Mevlevîliğin teşkilatlanıp yayılmasında en önemli etken olan ve bu tarikatin kurulduğu 13. yüzyıldan 19. yüzyıla gelinceye kadar Konya'dan başlayarak pek çok yerleşim yerinde inşa edilmek suretiyle Mevlevîliğin Osmanlı coğrafyasının bütününe yayılmasını sağlayan Mevlevîhaneler, Mevlevî kültüründe iki kısımda değerlendirilirler.

Sadece bulundukları yerlerde Mevlevîliğin temsilciliğini yapan Mevlevî zaviyeleri ki bunlar Osmanlı Devleti coğrafyasının Anadolu'dan Balkanlara, Arap topraklarına kadar hemen her köşesinde kurulmuş olup en uzak köşelerde Türk kültürünü temsil eden merkezlerdir.
İçlerinde çile çıkarılan, derviş yetiştirilen Mevlevî âsitâneleri ise 15 tane olup "Âsitâne-i aliyye" denen Konya'daki Mevlânâ Dergahından başka İstanbul'da 4 adet olmak üzere (Galata, Yenikapı, Beşiktaş ve Kasımpaşa Mevlevîhaneleri) Bursa, Eskişehir, Gelibolu, Halep, Kastamonu, Karahisar, Kütahya, Manisa, Mısır ve Yenişehir'de kurulmuştur.

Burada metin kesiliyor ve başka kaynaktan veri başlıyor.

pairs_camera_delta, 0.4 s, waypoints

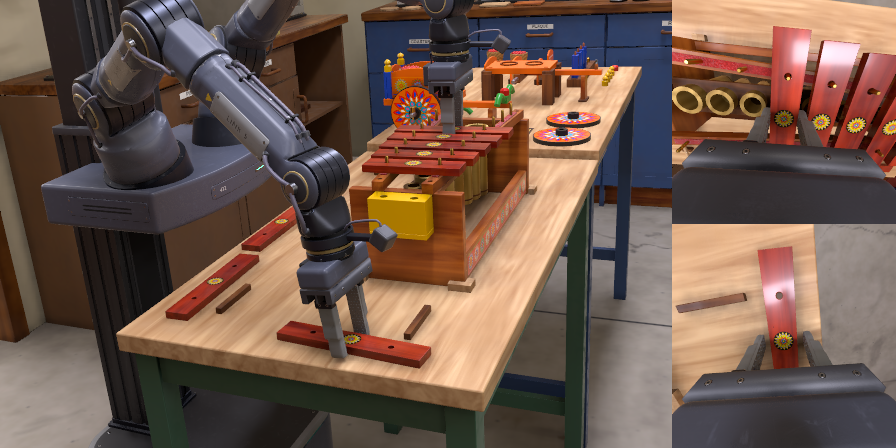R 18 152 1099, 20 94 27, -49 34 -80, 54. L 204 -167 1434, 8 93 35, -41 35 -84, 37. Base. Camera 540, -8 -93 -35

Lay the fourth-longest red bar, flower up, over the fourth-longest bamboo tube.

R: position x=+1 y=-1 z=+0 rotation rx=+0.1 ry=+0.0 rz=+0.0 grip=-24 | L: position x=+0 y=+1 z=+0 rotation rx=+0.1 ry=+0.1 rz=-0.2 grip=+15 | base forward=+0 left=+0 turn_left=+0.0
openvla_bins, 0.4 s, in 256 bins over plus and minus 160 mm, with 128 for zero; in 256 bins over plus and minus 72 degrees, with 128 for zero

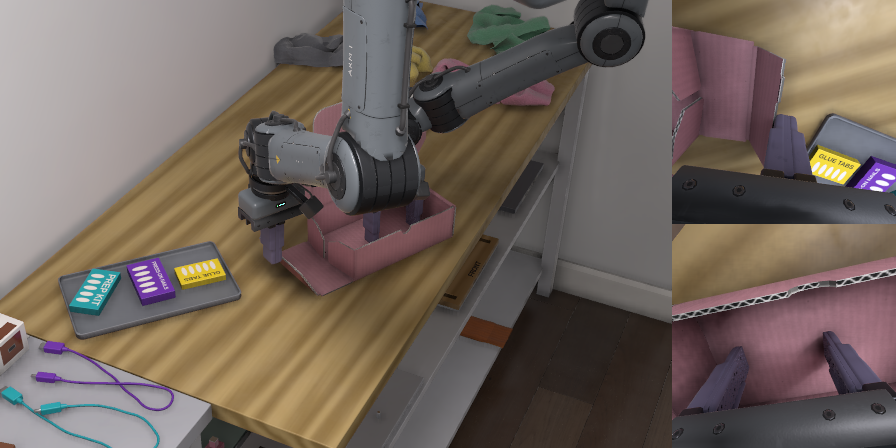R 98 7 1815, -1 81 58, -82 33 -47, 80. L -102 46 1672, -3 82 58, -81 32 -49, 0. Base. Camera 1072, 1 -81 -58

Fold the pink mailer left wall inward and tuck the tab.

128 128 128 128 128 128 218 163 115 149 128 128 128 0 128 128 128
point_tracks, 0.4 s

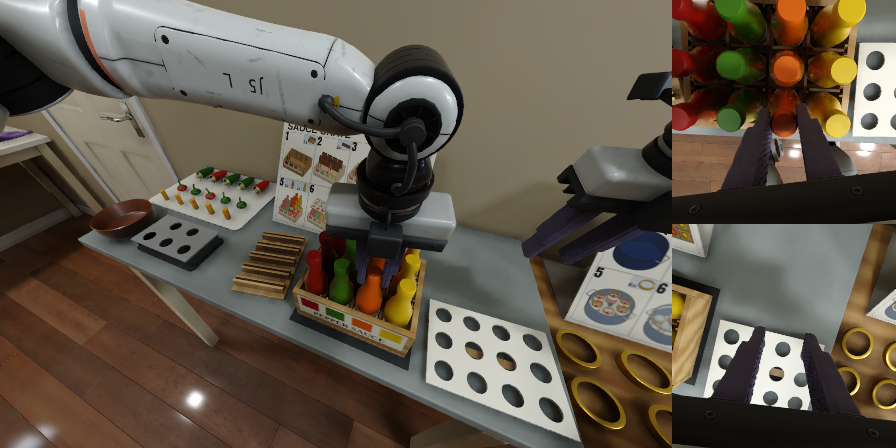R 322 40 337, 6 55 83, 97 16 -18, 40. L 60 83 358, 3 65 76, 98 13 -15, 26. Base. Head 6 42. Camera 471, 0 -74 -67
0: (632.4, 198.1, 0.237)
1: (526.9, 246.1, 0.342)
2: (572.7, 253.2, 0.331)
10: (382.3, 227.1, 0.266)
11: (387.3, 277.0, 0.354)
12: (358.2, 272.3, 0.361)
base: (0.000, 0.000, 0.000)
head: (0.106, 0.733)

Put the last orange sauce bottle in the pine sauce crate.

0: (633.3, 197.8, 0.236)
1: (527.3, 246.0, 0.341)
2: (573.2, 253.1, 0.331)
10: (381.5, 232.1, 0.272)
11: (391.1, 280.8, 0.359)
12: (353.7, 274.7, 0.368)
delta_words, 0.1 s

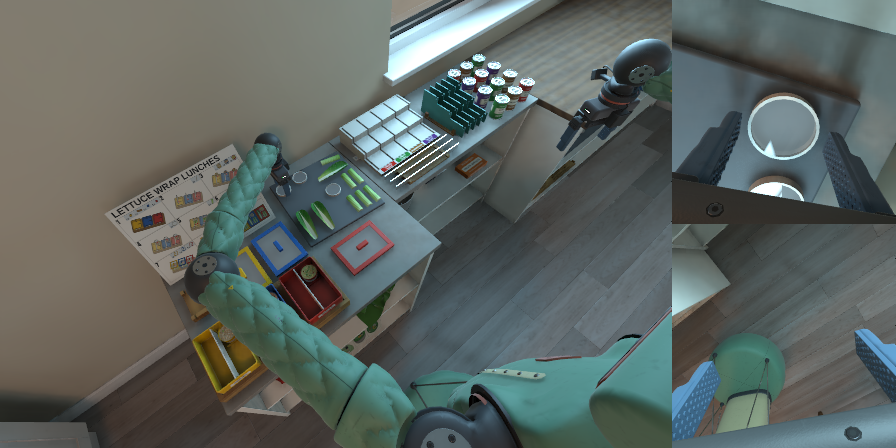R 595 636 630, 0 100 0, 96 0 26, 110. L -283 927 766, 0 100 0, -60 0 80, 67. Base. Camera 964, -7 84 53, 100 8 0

17. yüzyılda kurulan Gelibolu Mevlevîhanesi, bu on beş âsitâne içinde en geniş araziye ve en haşmetli semahaneye sahip olanıdır. Bir mescid, zengin bir kütüphane, çok odalı harem dairesi, derviş hücreleri, geniş bir matbah, bir han ve bir mektebe sahip olan Mevlevihaneden günümüze sadece semahane-türbe binası ile iki taç kapı kalmıştır. Mevlevîhanenin kurucusu ve aynı zamanda ilk şeyhi Ağa-zâde Mehmed Hakîkî Dede olup Mevlevihane, kendisine izafeten Ağa-zâde Dergahı adıyla da anılmıştır.
1925 yılına kadar faaliyetini sürdüren Mevlevîhanenin son şeyhi ise Burhaneddin Dede'dir. 1915'de kurulan Mevlevî alayına 7 adet dervişiyle katılan Burhaneddin Dede, üç yıl Şam'da kalmış, Şam'dan döndükten sonra tekkelerin kapatıldığı 1925 tarihine kadar Gelibolu Mevlevîhanesi'nde meşihat makamında bulunmuş, 10 Ağustos 1954 yılında vefat etmiştir. Mevlevîhanenin bundan sonraki tarihi karanlıktır. Gelibolu'nun düşman işgaline girmesiyle birlikte cephanelik olarak kullanılan Mevlevîhane günümüzde askeri alan içinde kalmış olup 1980 yılında Vakıflar Genel Müdürlüğü tarafından başlatılan restorasyonu tamamlanmıştır.
Bilindiği üzere Mevlevîhaneler, bir edep ve irfan merkezi olarak Türk insanının manevi ihtiyaçlarına cevap vermelerinin yanı sıra aynı zamanda bir kültür ve sanat merkezi olarak da işlev görmüşlerdir.Gelibolu Mevlevîhanesi de tıpkı diğer Mevlevihaneler gibi kurulduğu andan itibaren kültür hayatımıza renk katacak pek çok önemli sanatkar yetiştirmiştir. Bunların başında devrinin âlim ve ârifleri arasında sayılan Mevlevîhanenin ilk şeyhi Ağa-zâde Mehmed Dede gelir. Kaynaklarda kendisinden büyük takdirle bahsedilen Ağa-zâde, aynı zamanda bir şairdir. Gelibolu Mevlevihanesi'nde yetişen bir başka çok yönlü sanatkar Mevlevihanenin ikinci şeyhi ve Ağa-zadenin kardeşinin oğlu olan Sâbir Parsa'dır. Şairliğinin yanı sıra aynı zamanda münşi, hattat ve musikişinas olan Sâbir Parsa 17. yüzyılın meşhur bestekârlarından biridir.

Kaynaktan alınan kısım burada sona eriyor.